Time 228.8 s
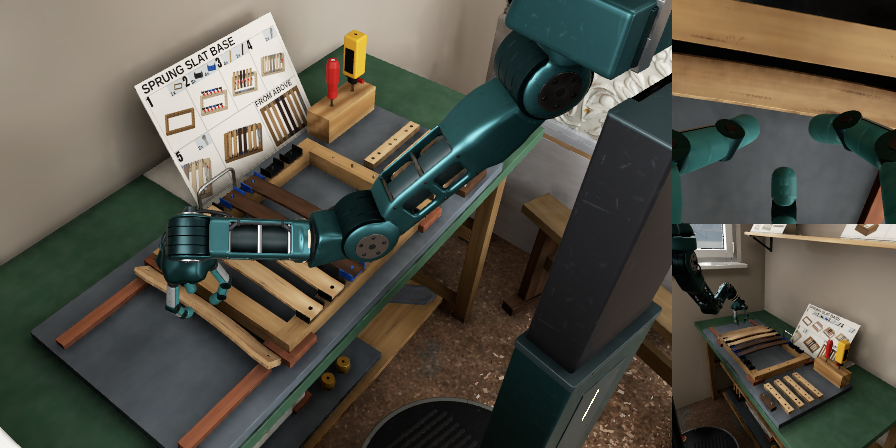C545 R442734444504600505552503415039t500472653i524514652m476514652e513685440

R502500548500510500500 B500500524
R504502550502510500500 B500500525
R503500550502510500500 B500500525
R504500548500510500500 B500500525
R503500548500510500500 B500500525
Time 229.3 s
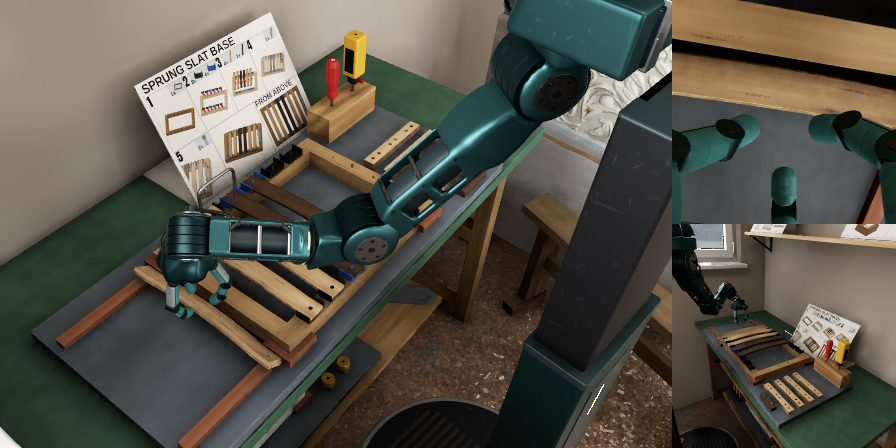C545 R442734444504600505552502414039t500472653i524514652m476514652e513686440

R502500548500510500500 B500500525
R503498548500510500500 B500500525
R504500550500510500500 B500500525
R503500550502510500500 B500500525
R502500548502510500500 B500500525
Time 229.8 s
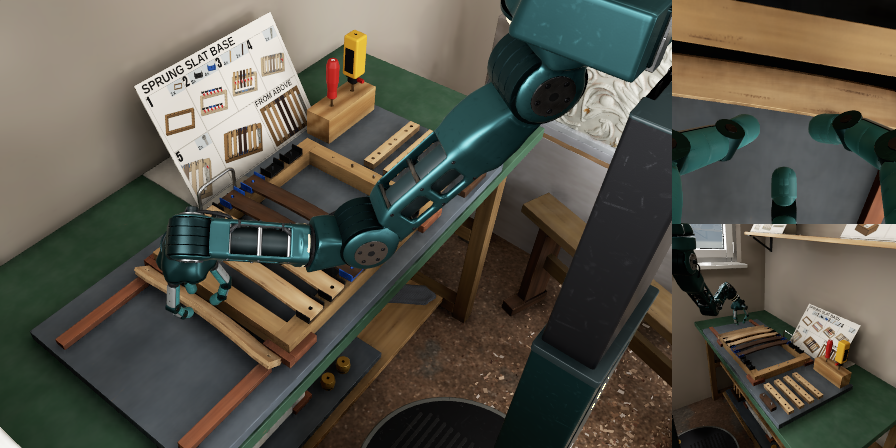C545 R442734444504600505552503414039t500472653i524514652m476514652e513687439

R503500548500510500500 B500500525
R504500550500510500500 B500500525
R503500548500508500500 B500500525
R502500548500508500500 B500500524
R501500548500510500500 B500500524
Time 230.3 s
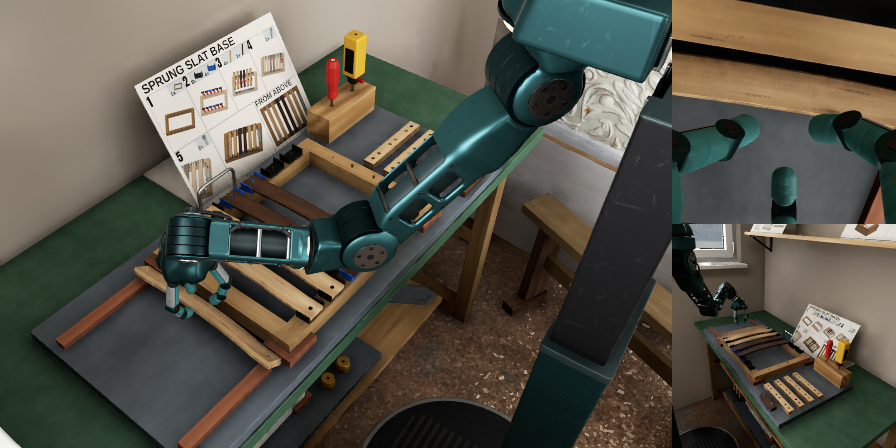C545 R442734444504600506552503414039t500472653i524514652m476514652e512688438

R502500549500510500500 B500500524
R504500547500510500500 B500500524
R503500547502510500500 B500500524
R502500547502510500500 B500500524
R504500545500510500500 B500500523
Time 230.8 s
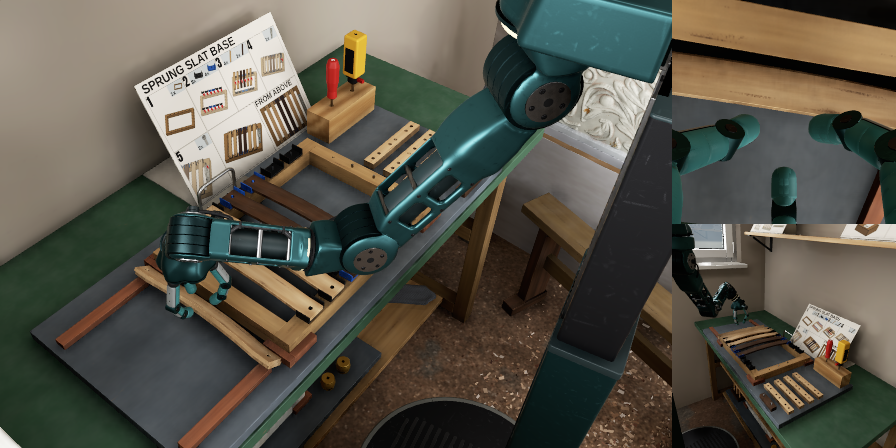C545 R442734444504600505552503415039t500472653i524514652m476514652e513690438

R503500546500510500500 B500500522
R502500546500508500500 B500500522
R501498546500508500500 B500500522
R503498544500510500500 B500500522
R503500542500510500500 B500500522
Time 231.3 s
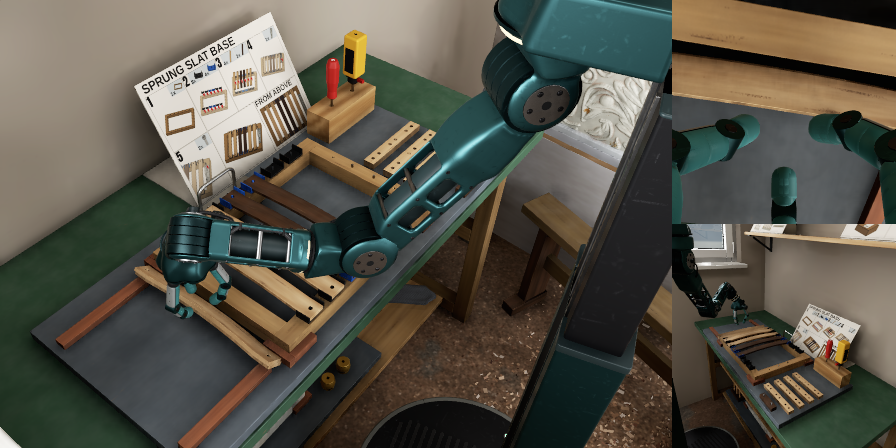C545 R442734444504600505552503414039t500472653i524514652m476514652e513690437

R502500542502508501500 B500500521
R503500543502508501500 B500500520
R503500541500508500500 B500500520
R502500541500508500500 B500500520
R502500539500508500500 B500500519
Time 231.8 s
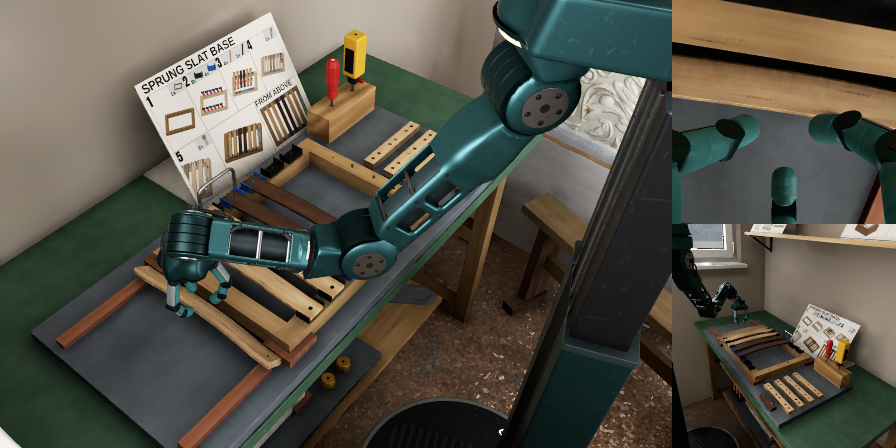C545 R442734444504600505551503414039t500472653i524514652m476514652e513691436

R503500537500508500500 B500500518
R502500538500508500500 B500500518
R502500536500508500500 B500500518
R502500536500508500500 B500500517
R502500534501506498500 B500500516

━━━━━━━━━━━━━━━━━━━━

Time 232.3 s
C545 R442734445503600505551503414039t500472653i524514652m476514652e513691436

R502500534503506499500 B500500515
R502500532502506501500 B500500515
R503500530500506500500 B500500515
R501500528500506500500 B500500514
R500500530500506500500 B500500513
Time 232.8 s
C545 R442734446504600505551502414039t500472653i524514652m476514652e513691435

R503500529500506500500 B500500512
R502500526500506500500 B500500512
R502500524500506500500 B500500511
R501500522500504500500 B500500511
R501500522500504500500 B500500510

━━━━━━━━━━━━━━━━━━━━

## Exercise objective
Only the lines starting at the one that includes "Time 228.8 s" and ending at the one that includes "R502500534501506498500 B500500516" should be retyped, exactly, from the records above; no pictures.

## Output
Time 228.8 s
C545 R442734444504600505552503415039t500472653i524514652m476514652e513685440

R502500548500510500500 B500500524
R504502550502510500500 B500500525
R503500550502510500500 B500500525
R504500548500510500500 B500500525
R503500548500510500500 B500500525
Time 229.3 s
C545 R442734444504600505552502414039t500472653i524514652m476514652e513686440

R502500548500510500500 B500500525
R503498548500510500500 B500500525
R504500550500510500500 B500500525
R503500550502510500500 B500500525
R502500548502510500500 B500500525
Time 229.8 s
C545 R442734444504600505552503414039t500472653i524514652m476514652e513687439

R503500548500510500500 B500500525
R504500550500510500500 B500500525
R503500548500508500500 B500500525
R502500548500508500500 B500500524
R501500548500510500500 B500500524
Time 230.3 s
C545 R442734444504600506552503414039t500472653i524514652m476514652e512688438

R502500549500510500500 B500500524
R504500547500510500500 B500500524
R503500547502510500500 B500500524
R502500547502510500500 B500500524
R504500545500510500500 B500500523
Time 230.8 s
C545 R442734444504600505552503415039t500472653i524514652m476514652e513690438

R503500546500510500500 B500500522
R502500546500508500500 B500500522
R501498546500508500500 B500500522
R503498544500510500500 B500500522
R503500542500510500500 B500500522
Time 231.3 s
C545 R442734444504600505552503414039t500472653i524514652m476514652e513690437

R502500542502508501500 B500500521
R503500543502508501500 B500500520
R503500541500508500500 B500500520
R502500541500508500500 B500500520
R502500539500508500500 B500500519
Time 231.8 s
C545 R442734444504600505551503414039t500472653i524514652m476514652e513691436

R503500537500508500500 B500500518
R502500538500508500500 B500500518
R502500536500508500500 B500500518
R502500536500508500500 B500500517
R502500534501506498500 B500500516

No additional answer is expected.